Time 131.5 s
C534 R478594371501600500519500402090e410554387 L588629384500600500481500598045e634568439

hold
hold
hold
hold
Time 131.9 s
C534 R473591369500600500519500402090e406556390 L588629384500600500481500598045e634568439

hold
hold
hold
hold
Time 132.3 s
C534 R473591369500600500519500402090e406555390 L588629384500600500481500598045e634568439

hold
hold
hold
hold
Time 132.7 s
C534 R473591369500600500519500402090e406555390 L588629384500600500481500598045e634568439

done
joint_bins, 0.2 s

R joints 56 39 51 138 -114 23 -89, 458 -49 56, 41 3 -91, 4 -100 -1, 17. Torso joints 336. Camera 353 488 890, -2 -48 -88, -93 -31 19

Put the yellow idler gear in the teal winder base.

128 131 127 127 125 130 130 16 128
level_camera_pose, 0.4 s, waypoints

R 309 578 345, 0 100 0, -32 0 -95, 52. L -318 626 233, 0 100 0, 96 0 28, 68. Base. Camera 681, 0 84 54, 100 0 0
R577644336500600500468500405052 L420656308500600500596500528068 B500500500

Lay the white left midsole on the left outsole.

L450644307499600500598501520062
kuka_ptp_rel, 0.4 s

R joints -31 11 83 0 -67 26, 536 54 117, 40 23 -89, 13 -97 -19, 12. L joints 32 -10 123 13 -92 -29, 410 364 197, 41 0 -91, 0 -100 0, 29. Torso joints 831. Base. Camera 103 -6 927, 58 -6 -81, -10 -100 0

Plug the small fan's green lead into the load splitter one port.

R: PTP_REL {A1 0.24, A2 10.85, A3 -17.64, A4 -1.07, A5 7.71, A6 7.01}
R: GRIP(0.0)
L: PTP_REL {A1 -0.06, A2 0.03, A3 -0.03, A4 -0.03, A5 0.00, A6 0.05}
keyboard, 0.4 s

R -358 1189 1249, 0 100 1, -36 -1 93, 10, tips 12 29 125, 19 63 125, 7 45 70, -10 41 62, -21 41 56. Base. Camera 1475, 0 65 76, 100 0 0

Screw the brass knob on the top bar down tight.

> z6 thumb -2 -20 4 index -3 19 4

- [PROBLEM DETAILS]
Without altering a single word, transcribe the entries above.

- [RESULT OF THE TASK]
Time 131.5 s
C534 R478594371501600500519500402090e410554387 L588629384500600500481500598045e634568439

hold
hold
hold
hold
Time 131.9 s
C534 R473591369500600500519500402090e406556390 L588629384500600500481500598045e634568439

hold
hold
hold
hold
Time 132.3 s
C534 R473591369500600500519500402090e406555390 L588629384500600500481500598045e634568439

hold
hold
hold
hold
Time 132.7 s
C534 R473591369500600500519500402090e406555390 L588629384500600500481500598045e634568439

done
joint_bins, 0.2 s

R joints 56 39 51 138 -114 23 -89, 458 -49 56, 41 3 -91, 4 -100 -1, 17. Torso joints 336. Camera 353 488 890, -2 -48 -88, -93 -31 19

Put the yellow idler gear in the teal winder base.

128 131 127 127 125 130 130 16 128
level_camera_pose, 0.4 s, waypoints

R 309 578 345, 0 100 0, -32 0 -95, 52. L -318 626 233, 0 100 0, 96 0 28, 68. Base. Camera 681, 0 84 54, 100 0 0
R577644336500600500468500405052 L420656308500600500596500528068 B500500500

Lay the white left midsole on the left outsole.

L450644307499600500598501520062
kuka_ptp_rel, 0.4 s

R joints -31 11 83 0 -67 26, 536 54 117, 40 23 -89, 13 -97 -19, 12. L joints 32 -10 123 13 -92 -29, 410 364 197, 41 0 -91, 0 -100 0, 29. Torso joints 831. Base. Camera 103 -6 927, 58 -6 -81, -10 -100 0

Plug the small fan's green lead into the load splitter one port.

R: PTP_REL {A1 0.24, A2 10.85, A3 -17.64, A4 -1.07, A5 7.71, A6 7.01}
R: GRIP(0.0)
L: PTP_REL {A1 -0.06, A2 0.03, A3 -0.03, A4 -0.03, A5 0.00, A6 0.05}
keyboard, 0.4 s

R -358 1189 1249, 0 100 1, -36 -1 93, 10, tips 12 29 125, 19 63 125, 7 45 70, -10 41 62, -21 41 56. Base. Camera 1475, 0 65 76, 100 0 0

Screw the brass knob on the top bar down tight.

> z6 thumb -2 -20 4 index -3 19 4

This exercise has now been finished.